Днём на большой семейной сковороде платочком свернутые, веером выложенные, запечённые в масле, подаются на стол блины. Они тоже очень аппетитные и вкусные, но не могут сравниться с теми блинами, что с пылу, с жару, огнём пышущие, живые. Ребячье счастье, стряпухина радость — праздник в доме, в душе и в брюхе торжество.
Ныне заветные сковороды в домах извелись. Вместо них продаются стандартные серые, словно бы из свинца литые изделия, да и стряпухи обленились, радости сотворения хлебов, сушек, блинов не знают и знать не хотят.
Говорят, как и многие редкостные товары, чугуны и сковороды в Сибирь через Китай попадали.
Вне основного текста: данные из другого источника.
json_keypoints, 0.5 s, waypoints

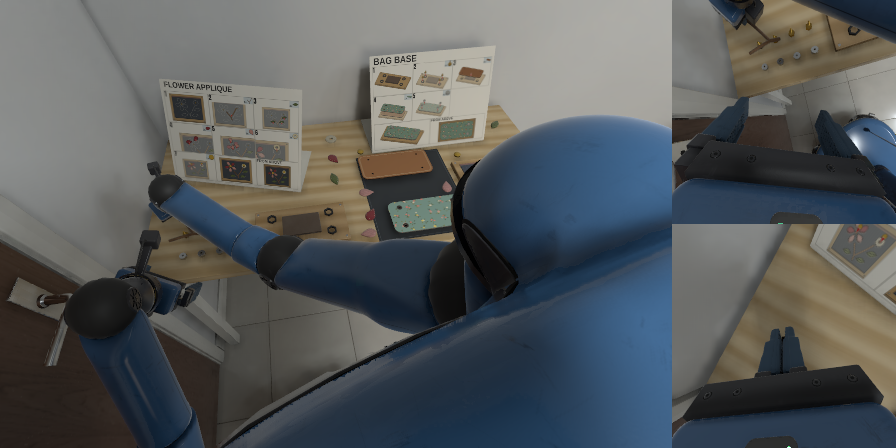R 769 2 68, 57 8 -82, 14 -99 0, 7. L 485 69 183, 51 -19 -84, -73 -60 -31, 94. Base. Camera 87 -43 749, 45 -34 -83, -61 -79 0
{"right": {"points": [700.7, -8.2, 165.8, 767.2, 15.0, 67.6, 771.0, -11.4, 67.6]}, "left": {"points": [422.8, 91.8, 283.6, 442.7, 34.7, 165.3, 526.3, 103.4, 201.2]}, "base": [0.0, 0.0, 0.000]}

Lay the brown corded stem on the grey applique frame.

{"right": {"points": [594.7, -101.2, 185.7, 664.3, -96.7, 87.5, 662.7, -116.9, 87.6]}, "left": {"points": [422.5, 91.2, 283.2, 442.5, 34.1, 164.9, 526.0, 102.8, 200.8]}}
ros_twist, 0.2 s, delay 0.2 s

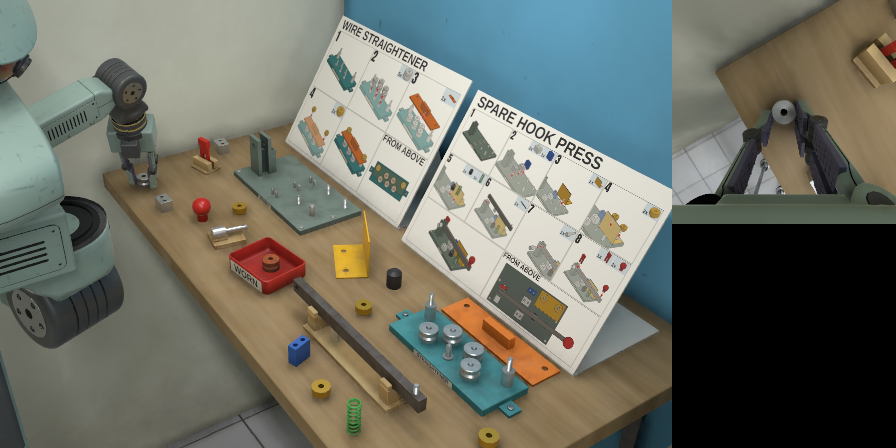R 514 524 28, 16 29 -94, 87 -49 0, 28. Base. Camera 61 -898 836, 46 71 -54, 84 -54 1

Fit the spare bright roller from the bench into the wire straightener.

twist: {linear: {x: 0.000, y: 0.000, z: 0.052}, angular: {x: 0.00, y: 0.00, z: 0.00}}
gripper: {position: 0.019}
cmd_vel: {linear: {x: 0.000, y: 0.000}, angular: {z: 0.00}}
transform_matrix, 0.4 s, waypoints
Фарфор, эмалированная, хрустальная, керамическая, стеклянная посуда — тоже через Китай. И чего ещё попадало через Китай, никто теперь уж не знает. А интересно бы узнать, как в бабушкин сундук железная шкатулка попала и как сами китайцы в Красноярске очутились и пережили все смутные времена.
С появлением флота на Енисее начался «якорно-машинный промысел». Изношенные чугунные корпуса и детали переплавлялись на домашнюю утварь. Воровали даже якоря. Больших хитростей достигли злоумышленники в уводе корабельных принадлежностей: обрезали и топили якоря в реке, заметив ориентиры, лапы у якорей ночной порой отпиливали и обламывали, а то и вовсе подменяли.
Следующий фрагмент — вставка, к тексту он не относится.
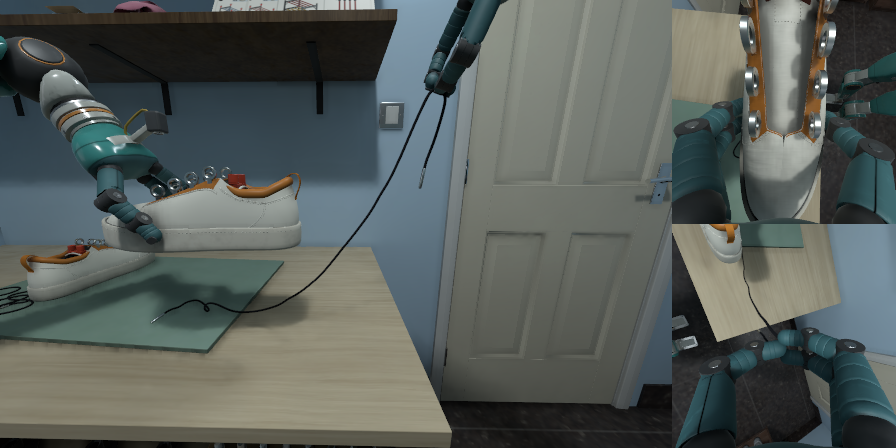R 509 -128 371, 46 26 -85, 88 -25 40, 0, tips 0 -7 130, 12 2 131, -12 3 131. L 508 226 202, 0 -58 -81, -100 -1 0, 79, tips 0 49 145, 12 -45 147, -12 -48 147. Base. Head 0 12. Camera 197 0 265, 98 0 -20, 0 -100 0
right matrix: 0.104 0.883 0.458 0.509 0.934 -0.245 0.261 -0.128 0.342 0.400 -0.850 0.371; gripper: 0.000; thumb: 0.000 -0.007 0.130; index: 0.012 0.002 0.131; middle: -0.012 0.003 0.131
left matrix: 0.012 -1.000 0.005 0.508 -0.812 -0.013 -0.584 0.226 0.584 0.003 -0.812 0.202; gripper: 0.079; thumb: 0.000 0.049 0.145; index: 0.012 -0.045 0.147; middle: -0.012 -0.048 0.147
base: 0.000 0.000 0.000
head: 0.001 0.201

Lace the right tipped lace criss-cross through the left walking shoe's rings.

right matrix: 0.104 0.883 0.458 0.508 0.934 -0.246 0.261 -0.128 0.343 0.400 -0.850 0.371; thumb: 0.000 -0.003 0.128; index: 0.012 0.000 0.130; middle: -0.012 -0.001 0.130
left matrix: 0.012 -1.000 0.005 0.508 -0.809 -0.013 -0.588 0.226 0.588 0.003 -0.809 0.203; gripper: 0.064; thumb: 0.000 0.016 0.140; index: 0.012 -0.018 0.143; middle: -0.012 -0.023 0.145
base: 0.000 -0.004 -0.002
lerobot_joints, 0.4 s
Нанялись будто бы однажды на енисейскую баржу матросами два вятских мужика. Как и все вятские мужики, были они мастера на все руки и, как всякие мастера, были они сильные выпивохи. Однажды вятские матросы пропили с баржи чугунные якоря, носовые два, потом и кормовой на опохмелку ушёл. Но большие ж они хитрованы, вятские-то, взяли да вместо чугунных деревянные якоря изладили, сажей их промазали и подвесили на место. Вот потащило баржу в шторм на камни, шкипер кричит: «Отда-а-ать, пр-р-равай!» Отдали. Не держит. «Отдаа-ать левай, носовой!» Отдали. Не держит. «Отдать коррмовой! Страховашнай!» Отдали. Не держит. «Как это не держит? Отчего не дЕ-оржит?» — орёт в железный рупор шкипер. «Отчего, отчего? — озлились вятские матросы. — Разуй глаза — якоря-те всплыли!..»
Говорят, долго лечился в больницах бедный шкипер и на воду, на ответственную работу по причине повреждённости ума больше вернуться не смог.
Может, и бабушкина «заветная» сковорода из тех якорей отлита была? Кто дознается?
Но уж блины пекла, по субботам, бывало, да и в будни…
Всё, всё! Дальше не буду! У самого вон полон рот слюны и в брюхе, да и выше брюха что-то заскулило, хоть в деревню собирайся, — там одна моя родственница ещё стряпает деревенские, «живые» блины. Ка-ак пойдёт на древней, тонкозвучной сковороде кудесничать! Музыка! Головокруженье! Всё ещё вороновым крылом отливает сковорода, ни единой щелки на ней, ни единой выкрошенки, а лет ей двести, не меньше. Гору блинов она сотворила, вёрсты славных и светлых воспоминаний людям подарила.
Кому-то достанется та музыкальная сковорода, кого-то порадует блинами? Скорей всего учащихся школы. Поможет выполнить им план по сбору железного утиля. «Век иной, иные песни!..», и заделья иные, и радости новые. Печали вот только старые-престарые и воспоминания все те же и все о том же.